Heishansaurus Temporal range: Late Cretaceous, ~85–72 Ma PreꞒ Ꞓ O S D C P T J K Pg N

Scientific classification
- Domain: Eukaryota
- Kingdom: Animalia
- Phylum: Chordata
- Clade: Dinosauria
- Clade: †Ornithischia
- Clade: †Thyreophora
- Clade: †Ankylosauria
- Family: †Ankylosauridae
- Genus: †Heishansaurus Bohlin, 1953
- Species: †H. pachycephalus
- Binomial name: †Heishansaurus pachycephalus Bohlin, 1953

= Heishansaurus =

- Authority: Bohlin, 1953
- Parent authority: Bohlin, 1953

Extinct genus of reptiles

Heishansaurus, meaning "Heishan lizard" after the area in China where it was discovered, is the name given to a dubious genus of herbivorous ornithischian dinosaur, probably belonging to the Ankylosauridae.

In 1930, Swedish palaeontologist Anders Birger Bohlin discovered dinosaur fossils, in the context of the Swedish-Chinese expeditions headed by Sven Hedin, near Jiayuguan ("Chia-Yu-Kuan"), in the west of Gansu Province.
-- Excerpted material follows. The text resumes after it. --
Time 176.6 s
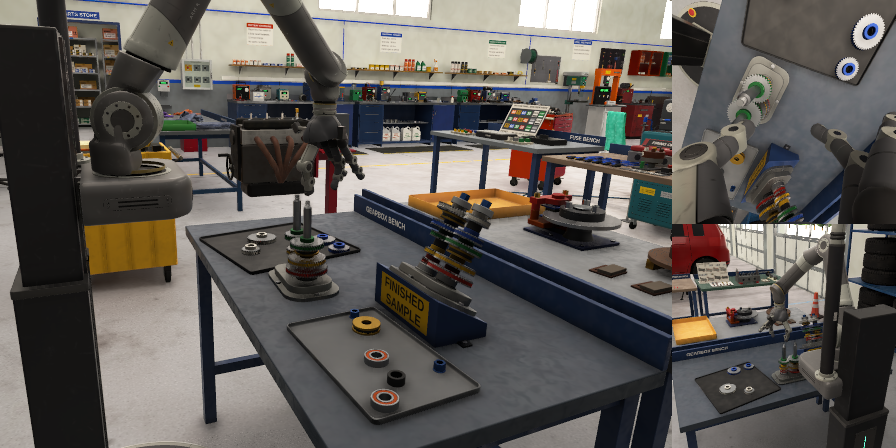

In 1953, Bohlin named these as the type species Heishansaurus pachycephalus. The generic name refers to the Heishan, the "Black Mountains". The specific name pachycephalus, meaning "thick-headed", was inspired by Bohlin's identification of the taxon as a pachycephalosaur. Today this dinosaur is more probably considered an ankylosaur. The fossils, from the Minhe Formation dating from the Late Cretaceous (Campanian or Maastrichtian stage), were fragmentary. The type is the only known specimen. The material consisted of poorly preserved cranial and postcranial fragments plus some dermal scutes. It contained skull fragments including a maxilla, teeth, vertebrae from the neck, back and tail, osteoderms and spikes. Today, the specimen is lost. Of one dorsal vertebra a cast remains, preserved in the American Museum of Natural History with the inventory number AMNH 2062.

Bohlin considered the species to be a member of the pachycephalosaurians because he mistook an osteoderm for the thick skull roof typical of this group. The material is probably ankylosaurid. It has been seen as a junior synonym of Pinacosaurus but the genus is more generally considered a nomen dubium, especially since Bohlin's description can only be checked by comparison with his published drawings.